Being in a situationship isn’t inherently good or bad
- Lack of integration into each other’s lives. You’ve never met their parents. They’ve never met your friends. And neither of you can find each other’s houses without the aid of a smartphone. If your connection seems to exist in a vacuum, it could be a situationship.
- The relationship doesn’t grow or end. Simply put: You aren’t talking about the future or what either of you want long term. All you really know is that the relationship (whatever it is) is working well enough right now.
It all comes down to the people involved and the way morsian Puola they interact. Situationships can be fulfilling, frustrating or downright toxic. And like any other romantic attachments, Dr. Albers says communication and honesty are key.
Situationship red flags
Situationships can be deeply rewarding when they’re what you and your pseudo-partner really want. But the ambiguous nature of these pairings can also open the door for miscommunication, dishonesty and, in some cases, even abuse.
- One-sidedness. “A situationship can become toxic if you have different expectations for the relationship, or if the power dynamic between the participants is unequal” Dr. Albers cautions. Here’s a good question to ask yourself: If your situationship ended tomorrow, how would you feel? Do you think they’d feel the same way?

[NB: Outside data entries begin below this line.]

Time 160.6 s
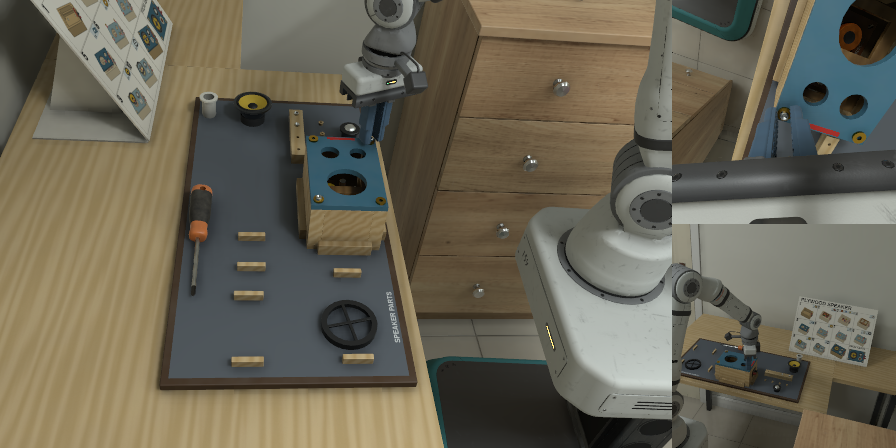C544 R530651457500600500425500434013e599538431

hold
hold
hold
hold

- Feeling undervalued. Do you feel like you’re being used for sex? Does it seem like they only call you when their other plans fall through, or they have “nothing better to do”? Are you starting to wonder if they even like you as a person? “If you feel like the other person doesn’t show you much care, it can be a sign your situationship is spiraling into abuse,” Dr. Albers says.
- Dishonesty. You’ve never been to their house. They got upset when you tagged them on your social media page. They insist on driving everywhere separately. If you feel like your situationship’s a secret – or like your special someone’s keeping a secret from you – that’s a bad sign.

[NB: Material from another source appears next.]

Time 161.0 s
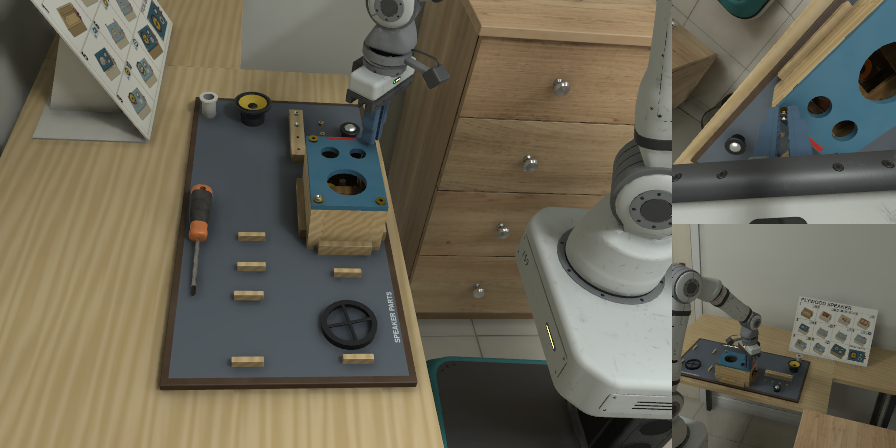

- Fear of communication/vulnerability. It’s OK to keep things light in a situationship, but it needs to actually be a choice. “If your conversations remain on the surface level because you feel afraid or hesitant to tell them what you really want, that’s a red flag,” Dr. Albers states.
- Game-playing, testing or passive-aggressive behavior. It’s not unusual for unhealthy situationships to become exploitative or manipulative. “Breadcrumbing” is a classic example of a toxic situationship behavior. It involves doing just enough to string a person along and keep them interested, but never following through on anything. That person who sends you a romantic text and then doesn’t respond to your messages for a month? Yeah: They’re breadcrumbing you.
Realizing your situationship is heading in a toxic direction is a big deal. But how do you sever a connection that was never really defined to begin with?
How to end a situationship
“Basically, the end is unclear as the beginning,” Dr. Albers explains. “Often, people just stop communicating. In fact, that’s a big red flag: Communication coming to a screeching halt.”
When a situationship ends – spookily or otherwise – the experience can be upsetting, especially if you feel a lack of closure. That’s why Dr. Albers recommends being direct.
And don’t hesitate to cut the cord if it’s lingering. It can help you avoid the random texts and late-night phone calls that keep you from moving on.
Ending a situationship often has added layers of complexity. “It can be different than mourning the end of a traditional relationship because the breakup conventions might not apply,” Dr. Albers further explains.